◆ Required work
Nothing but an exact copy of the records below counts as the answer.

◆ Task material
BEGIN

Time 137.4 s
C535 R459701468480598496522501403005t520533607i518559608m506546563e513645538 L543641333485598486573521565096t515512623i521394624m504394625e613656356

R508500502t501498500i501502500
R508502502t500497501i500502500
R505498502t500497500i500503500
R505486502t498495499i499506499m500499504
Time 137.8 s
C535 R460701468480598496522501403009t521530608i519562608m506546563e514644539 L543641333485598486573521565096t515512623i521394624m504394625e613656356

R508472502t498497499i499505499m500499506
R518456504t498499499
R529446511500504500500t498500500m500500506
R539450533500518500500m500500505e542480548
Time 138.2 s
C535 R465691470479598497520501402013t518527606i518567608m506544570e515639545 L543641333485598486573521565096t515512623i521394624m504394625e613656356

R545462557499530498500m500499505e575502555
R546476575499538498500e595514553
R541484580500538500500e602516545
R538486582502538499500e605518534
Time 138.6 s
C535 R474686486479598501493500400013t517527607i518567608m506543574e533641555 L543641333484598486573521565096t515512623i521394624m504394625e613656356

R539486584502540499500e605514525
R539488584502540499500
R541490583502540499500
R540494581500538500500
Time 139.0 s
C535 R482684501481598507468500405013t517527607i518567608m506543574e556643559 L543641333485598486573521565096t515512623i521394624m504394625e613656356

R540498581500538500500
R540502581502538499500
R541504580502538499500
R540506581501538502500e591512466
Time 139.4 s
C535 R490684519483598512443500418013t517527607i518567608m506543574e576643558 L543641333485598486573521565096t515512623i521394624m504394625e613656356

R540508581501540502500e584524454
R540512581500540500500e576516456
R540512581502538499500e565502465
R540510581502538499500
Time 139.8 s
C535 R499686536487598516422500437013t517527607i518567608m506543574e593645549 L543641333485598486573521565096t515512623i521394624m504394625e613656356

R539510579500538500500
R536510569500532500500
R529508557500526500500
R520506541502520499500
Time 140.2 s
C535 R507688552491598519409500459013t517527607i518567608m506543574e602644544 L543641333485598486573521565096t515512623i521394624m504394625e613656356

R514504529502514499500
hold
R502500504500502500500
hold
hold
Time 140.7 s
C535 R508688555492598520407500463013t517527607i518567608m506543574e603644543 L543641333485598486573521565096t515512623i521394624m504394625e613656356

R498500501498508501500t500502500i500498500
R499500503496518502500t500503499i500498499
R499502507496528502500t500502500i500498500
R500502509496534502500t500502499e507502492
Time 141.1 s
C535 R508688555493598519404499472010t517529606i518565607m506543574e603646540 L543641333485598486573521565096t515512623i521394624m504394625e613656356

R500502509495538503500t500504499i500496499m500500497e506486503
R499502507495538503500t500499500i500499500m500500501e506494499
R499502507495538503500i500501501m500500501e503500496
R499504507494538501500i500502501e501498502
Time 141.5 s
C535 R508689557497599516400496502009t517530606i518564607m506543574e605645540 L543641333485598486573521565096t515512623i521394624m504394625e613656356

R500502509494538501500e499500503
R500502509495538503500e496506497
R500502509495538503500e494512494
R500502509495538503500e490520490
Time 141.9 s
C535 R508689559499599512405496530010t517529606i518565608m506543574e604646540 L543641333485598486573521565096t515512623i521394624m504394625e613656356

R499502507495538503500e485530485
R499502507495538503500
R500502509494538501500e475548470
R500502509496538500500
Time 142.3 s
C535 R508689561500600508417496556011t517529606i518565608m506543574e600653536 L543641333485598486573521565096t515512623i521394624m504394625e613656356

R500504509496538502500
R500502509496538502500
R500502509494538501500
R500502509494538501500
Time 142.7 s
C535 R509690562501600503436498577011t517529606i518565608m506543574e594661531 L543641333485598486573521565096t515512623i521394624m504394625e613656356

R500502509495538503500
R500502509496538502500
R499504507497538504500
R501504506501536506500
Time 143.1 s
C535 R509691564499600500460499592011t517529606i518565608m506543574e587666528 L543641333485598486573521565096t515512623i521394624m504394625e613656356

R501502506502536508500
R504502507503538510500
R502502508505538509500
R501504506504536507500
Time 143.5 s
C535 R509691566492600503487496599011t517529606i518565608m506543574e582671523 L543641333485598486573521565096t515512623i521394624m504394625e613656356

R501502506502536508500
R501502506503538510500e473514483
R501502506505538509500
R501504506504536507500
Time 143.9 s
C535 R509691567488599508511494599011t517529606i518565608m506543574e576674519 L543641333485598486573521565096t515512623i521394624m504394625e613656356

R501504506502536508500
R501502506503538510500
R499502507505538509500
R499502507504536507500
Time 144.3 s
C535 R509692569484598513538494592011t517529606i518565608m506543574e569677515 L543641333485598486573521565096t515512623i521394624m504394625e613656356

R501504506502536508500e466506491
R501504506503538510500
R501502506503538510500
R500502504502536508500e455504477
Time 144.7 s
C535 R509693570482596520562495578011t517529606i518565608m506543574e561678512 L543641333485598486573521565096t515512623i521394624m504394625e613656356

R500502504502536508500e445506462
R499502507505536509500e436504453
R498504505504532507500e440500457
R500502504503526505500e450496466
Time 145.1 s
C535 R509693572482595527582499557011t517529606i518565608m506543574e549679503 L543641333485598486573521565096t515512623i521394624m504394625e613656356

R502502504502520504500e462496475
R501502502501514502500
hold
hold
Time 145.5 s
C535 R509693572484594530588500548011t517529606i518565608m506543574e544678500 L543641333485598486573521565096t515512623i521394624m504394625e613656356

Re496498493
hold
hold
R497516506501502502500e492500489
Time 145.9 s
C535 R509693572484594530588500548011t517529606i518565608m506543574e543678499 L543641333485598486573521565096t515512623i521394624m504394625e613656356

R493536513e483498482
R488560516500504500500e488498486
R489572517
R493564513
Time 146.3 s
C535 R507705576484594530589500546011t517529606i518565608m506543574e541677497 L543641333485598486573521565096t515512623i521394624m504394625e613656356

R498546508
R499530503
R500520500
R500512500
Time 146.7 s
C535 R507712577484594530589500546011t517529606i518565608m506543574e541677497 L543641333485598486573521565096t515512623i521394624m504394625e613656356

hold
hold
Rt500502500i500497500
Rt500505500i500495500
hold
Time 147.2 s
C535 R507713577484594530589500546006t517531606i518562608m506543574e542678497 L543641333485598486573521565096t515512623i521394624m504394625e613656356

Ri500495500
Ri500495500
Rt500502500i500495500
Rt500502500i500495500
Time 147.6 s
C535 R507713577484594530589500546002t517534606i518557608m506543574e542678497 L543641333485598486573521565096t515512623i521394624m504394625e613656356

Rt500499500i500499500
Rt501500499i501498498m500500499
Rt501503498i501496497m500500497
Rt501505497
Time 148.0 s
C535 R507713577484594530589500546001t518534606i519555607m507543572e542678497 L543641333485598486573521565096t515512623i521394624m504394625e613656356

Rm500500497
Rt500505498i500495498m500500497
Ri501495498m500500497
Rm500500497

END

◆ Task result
Time 137.4 s
C535 R459701468480598496522501403005t520533607i518559608m506546563e513645538 L543641333485598486573521565096t515512623i521394624m504394625e613656356

R508500502t501498500i501502500
R508502502t500497501i500502500
R505498502t500497500i500503500
R505486502t498495499i499506499m500499504
Time 137.8 s
C535 R460701468480598496522501403009t521530608i519562608m506546563e514644539 L543641333485598486573521565096t515512623i521394624m504394625e613656356

R508472502t498497499i499505499m500499506
R518456504t498499499
R529446511500504500500t498500500m500500506
R539450533500518500500m500500505e542480548
Time 138.2 s
C535 R465691470479598497520501402013t518527606i518567608m506544570e515639545 L543641333485598486573521565096t515512623i521394624m504394625e613656356

R545462557499530498500m500499505e575502555
R546476575499538498500e595514553
R541484580500538500500e602516545
R538486582502538499500e605518534
Time 138.6 s
C535 R474686486479598501493500400013t517527607i518567608m506543574e533641555 L543641333484598486573521565096t515512623i521394624m504394625e613656356

R539486584502540499500e605514525
R539488584502540499500
R541490583502540499500
R540494581500538500500
Time 139.0 s
C535 R482684501481598507468500405013t517527607i518567608m506543574e556643559 L543641333485598486573521565096t515512623i521394624m504394625e613656356

R540498581500538500500
R540502581502538499500
R541504580502538499500
R540506581501538502500e591512466
Time 139.4 s
C535 R490684519483598512443500418013t517527607i518567608m506543574e576643558 L543641333485598486573521565096t515512623i521394624m504394625e613656356

R540508581501540502500e584524454
R540512581500540500500e576516456
R540512581502538499500e565502465
R540510581502538499500
Time 139.8 s
C535 R499686536487598516422500437013t517527607i518567608m506543574e593645549 L543641333485598486573521565096t515512623i521394624m504394625e613656356

R539510579500538500500
R536510569500532500500
R529508557500526500500
R520506541502520499500
Time 140.2 s
C535 R507688552491598519409500459013t517527607i518567608m506543574e602644544 L543641333485598486573521565096t515512623i521394624m504394625e613656356

R514504529502514499500
hold
R502500504500502500500
hold
hold
Time 140.7 s
C535 R508688555492598520407500463013t517527607i518567608m506543574e603644543 L543641333485598486573521565096t515512623i521394624m504394625e613656356

R498500501498508501500t500502500i500498500
R499500503496518502500t500503499i500498499
R499502507496528502500t500502500i500498500
R500502509496534502500t500502499e507502492
Time 141.1 s
C535 R508688555493598519404499472010t517529606i518565607m506543574e603646540 L543641333485598486573521565096t515512623i521394624m504394625e613656356

R500502509495538503500t500504499i500496499m500500497e506486503
R499502507495538503500t500499500i500499500m500500501e506494499
R499502507495538503500i500501501m500500501e503500496
R499504507494538501500i500502501e501498502
Time 141.5 s
C535 R508689557497599516400496502009t517530606i518564607m506543574e605645540 L543641333485598486573521565096t515512623i521394624m504394625e613656356

R500502509494538501500e499500503
R500502509495538503500e496506497
R500502509495538503500e494512494
R500502509495538503500e490520490
Time 141.9 s
C535 R508689559499599512405496530010t517529606i518565608m506543574e604646540 L543641333485598486573521565096t515512623i521394624m504394625e613656356

R499502507495538503500e485530485
R499502507495538503500
R500502509494538501500e475548470
R500502509496538500500
Time 142.3 s
C535 R508689561500600508417496556011t517529606i518565608m506543574e600653536 L543641333485598486573521565096t515512623i521394624m504394625e613656356

R500504509496538502500
R500502509496538502500
R500502509494538501500
R500502509494538501500
Time 142.7 s
C535 R509690562501600503436498577011t517529606i518565608m506543574e594661531 L543641333485598486573521565096t515512623i521394624m504394625e613656356

R500502509495538503500
R500502509496538502500
R499504507497538504500
R501504506501536506500
Time 143.1 s
C535 R509691564499600500460499592011t517529606i518565608m506543574e587666528 L543641333485598486573521565096t515512623i521394624m504394625e613656356

R501502506502536508500
R504502507503538510500
R502502508505538509500
R501504506504536507500
Time 143.5 s
C535 R509691566492600503487496599011t517529606i518565608m506543574e582671523 L543641333485598486573521565096t515512623i521394624m504394625e613656356

R501502506502536508500
R501502506503538510500e473514483
R501502506505538509500
R501504506504536507500
Time 143.9 s
C535 R509691567488599508511494599011t517529606i518565608m506543574e576674519 L543641333485598486573521565096t515512623i521394624m504394625e613656356

R501504506502536508500
R501502506503538510500
R499502507505538509500
R499502507504536507500
Time 144.3 s
C535 R509692569484598513538494592011t517529606i518565608m506543574e569677515 L543641333485598486573521565096t515512623i521394624m504394625e613656356

R501504506502536508500e466506491
R501504506503538510500
R501502506503538510500
R500502504502536508500e455504477
Time 144.7 s
C535 R509693570482596520562495578011t517529606i518565608m506543574e561678512 L543641333485598486573521565096t515512623i521394624m504394625e613656356

R500502504502536508500e445506462
R499502507505536509500e436504453
R498504505504532507500e440500457
R500502504503526505500e450496466
Time 145.1 s
C535 R509693572482595527582499557011t517529606i518565608m506543574e549679503 L543641333485598486573521565096t515512623i521394624m504394625e613656356

R502502504502520504500e462496475
R501502502501514502500
hold
hold
Time 145.5 s
C535 R509693572484594530588500548011t517529606i518565608m506543574e544678500 L543641333485598486573521565096t515512623i521394624m504394625e613656356

Re496498493
hold
hold
R497516506501502502500e492500489
Time 145.9 s
C535 R509693572484594530588500548011t517529606i518565608m506543574e543678499 L543641333485598486573521565096t515512623i521394624m504394625e613656356

R493536513e483498482
R488560516500504500500e488498486
R489572517
R493564513
Time 146.3 s
C535 R507705576484594530589500546011t517529606i518565608m506543574e541677497 L543641333485598486573521565096t515512623i521394624m504394625e613656356

R498546508
R499530503
R500520500
R500512500
Time 146.7 s
C535 R507712577484594530589500546011t517529606i518565608m506543574e541677497 L543641333485598486573521565096t515512623i521394624m504394625e613656356

hold
hold
Rt500502500i500497500
Rt500505500i500495500
hold
Time 147.2 s
C535 R507713577484594530589500546006t517531606i518562608m506543574e542678497 L543641333485598486573521565096t515512623i521394624m504394625e613656356

Ri500495500
Ri500495500
Rt500502500i500495500
Rt500502500i500495500
Time 147.6 s
C535 R507713577484594530589500546002t517534606i518557608m506543574e542678497 L543641333485598486573521565096t515512623i521394624m504394625e613656356

Rt500499500i500499500
Rt501500499i501498498m500500499
Rt501503498i501496497m500500497
Rt501505497
Time 148.0 s
C535 R507713577484594530589500546001t518534606i519555607m507543572e542678497 L543641333485598486573521565096t515512623i521394624m504394625e613656356

Rm500500497
Rt500505498i500495498m500500497
Ri501495498m500500497
Rm500500497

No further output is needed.